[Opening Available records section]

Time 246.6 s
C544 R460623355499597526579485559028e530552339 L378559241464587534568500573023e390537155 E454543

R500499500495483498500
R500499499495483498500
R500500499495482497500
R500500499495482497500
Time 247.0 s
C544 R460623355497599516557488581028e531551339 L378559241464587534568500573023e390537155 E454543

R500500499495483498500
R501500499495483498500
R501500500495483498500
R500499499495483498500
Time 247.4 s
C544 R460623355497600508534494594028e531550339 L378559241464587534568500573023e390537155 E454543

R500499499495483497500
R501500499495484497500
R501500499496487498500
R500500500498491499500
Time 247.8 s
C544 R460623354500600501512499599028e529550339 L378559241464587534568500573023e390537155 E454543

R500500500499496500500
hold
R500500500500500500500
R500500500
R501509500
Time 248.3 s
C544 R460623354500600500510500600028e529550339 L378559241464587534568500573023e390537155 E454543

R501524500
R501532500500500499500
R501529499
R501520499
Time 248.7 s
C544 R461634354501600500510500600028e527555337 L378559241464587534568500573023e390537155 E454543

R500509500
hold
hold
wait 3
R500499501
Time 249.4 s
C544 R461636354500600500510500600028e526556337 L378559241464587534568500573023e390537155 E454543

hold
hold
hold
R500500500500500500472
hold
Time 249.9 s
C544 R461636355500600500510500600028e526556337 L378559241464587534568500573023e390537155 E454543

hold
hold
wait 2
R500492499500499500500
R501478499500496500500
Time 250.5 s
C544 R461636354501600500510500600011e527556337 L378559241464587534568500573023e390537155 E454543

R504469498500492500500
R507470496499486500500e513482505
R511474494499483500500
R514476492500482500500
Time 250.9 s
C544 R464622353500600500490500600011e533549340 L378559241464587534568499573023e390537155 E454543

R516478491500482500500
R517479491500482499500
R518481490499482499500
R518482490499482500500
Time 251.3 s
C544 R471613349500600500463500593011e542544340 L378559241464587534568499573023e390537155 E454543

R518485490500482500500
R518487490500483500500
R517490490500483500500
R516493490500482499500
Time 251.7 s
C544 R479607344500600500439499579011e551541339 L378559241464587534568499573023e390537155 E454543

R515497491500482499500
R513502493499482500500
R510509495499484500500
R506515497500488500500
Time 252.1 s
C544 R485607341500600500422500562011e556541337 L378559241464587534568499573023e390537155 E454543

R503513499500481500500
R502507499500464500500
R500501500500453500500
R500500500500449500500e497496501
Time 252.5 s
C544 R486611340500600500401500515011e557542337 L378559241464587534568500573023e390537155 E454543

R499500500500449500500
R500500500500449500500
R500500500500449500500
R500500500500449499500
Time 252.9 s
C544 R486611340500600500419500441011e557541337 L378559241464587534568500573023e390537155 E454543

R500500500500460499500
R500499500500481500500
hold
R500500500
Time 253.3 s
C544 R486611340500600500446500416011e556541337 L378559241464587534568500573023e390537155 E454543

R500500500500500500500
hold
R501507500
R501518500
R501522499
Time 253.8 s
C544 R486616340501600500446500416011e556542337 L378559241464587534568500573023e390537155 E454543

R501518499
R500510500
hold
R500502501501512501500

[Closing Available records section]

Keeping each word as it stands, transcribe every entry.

Time 246.6 s
C544 R460623355499597526579485559028e530552339 L378559241464587534568500573023e390537155 E454543

R500499500495483498500
R500499499495483498500
R500500499495482497500
R500500499495482497500
Time 247.0 s
C544 R460623355497599516557488581028e531551339 L378559241464587534568500573023e390537155 E454543

R500500499495483498500
R501500499495483498500
R501500500495483498500
R500499499495483498500
Time 247.4 s
C544 R460623355497600508534494594028e531550339 L378559241464587534568500573023e390537155 E454543

R500499499495483497500
R501500499495484497500
R501500499496487498500
R500500500498491499500
Time 247.8 s
C544 R460623354500600501512499599028e529550339 L378559241464587534568500573023e390537155 E454543

R500500500499496500500
hold
R500500500500500500500
R500500500
R501509500
Time 248.3 s
C544 R460623354500600500510500600028e529550339 L378559241464587534568500573023e390537155 E454543

R501524500
R501532500500500499500
R501529499
R501520499
Time 248.7 s
C544 R461634354501600500510500600028e527555337 L378559241464587534568500573023e390537155 E454543

R500509500
hold
hold
wait 3
R500499501
Time 249.4 s
C544 R461636354500600500510500600028e526556337 L378559241464587534568500573023e390537155 E454543

hold
hold
hold
R500500500500500500472
hold
Time 249.9 s
C544 R461636355500600500510500600028e526556337 L378559241464587534568500573023e390537155 E454543

hold
hold
wait 2
R500492499500499500500
R501478499500496500500
Time 250.5 s
C544 R461636354501600500510500600011e527556337 L378559241464587534568500573023e390537155 E454543

R504469498500492500500
R507470496499486500500e513482505
R511474494499483500500
R514476492500482500500
Time 250.9 s
C544 R464622353500600500490500600011e533549340 L378559241464587534568499573023e390537155 E454543

R516478491500482500500
R517479491500482499500
R518481490499482499500
R518482490499482500500
Time 251.3 s
C544 R471613349500600500463500593011e542544340 L378559241464587534568499573023e390537155 E454543

R518485490500482500500
R518487490500483500500
R517490490500483500500
R516493490500482499500
Time 251.7 s
C544 R479607344500600500439499579011e551541339 L378559241464587534568499573023e390537155 E454543

R515497491500482499500
R513502493499482500500
R510509495499484500500
R506515497500488500500
Time 252.1 s
C544 R485607341500600500422500562011e556541337 L378559241464587534568499573023e390537155 E454543

R503513499500481500500
R502507499500464500500
R500501500500453500500
R500500500500449500500e497496501
Time 252.5 s
C544 R486611340500600500401500515011e557542337 L378559241464587534568500573023e390537155 E454543

R499500500500449500500
R500500500500449500500
R500500500500449500500
R500500500500449499500
Time 252.9 s
C544 R486611340500600500419500441011e557541337 L378559241464587534568500573023e390537155 E454543

R500500500500460499500
R500499500500481500500
hold
R500500500
Time 253.3 s
C544 R486611340500600500446500416011e556541337 L378559241464587534568500573023e390537155 E454543

R500500500500500500500
hold
R501507500
R501518500
R501522499
Time 253.8 s
C544 R486616340501600500446500416011e556542337 L378559241464587534568500573023e390537155 E454543

R501518499
R500510500
hold
R500502501501512501500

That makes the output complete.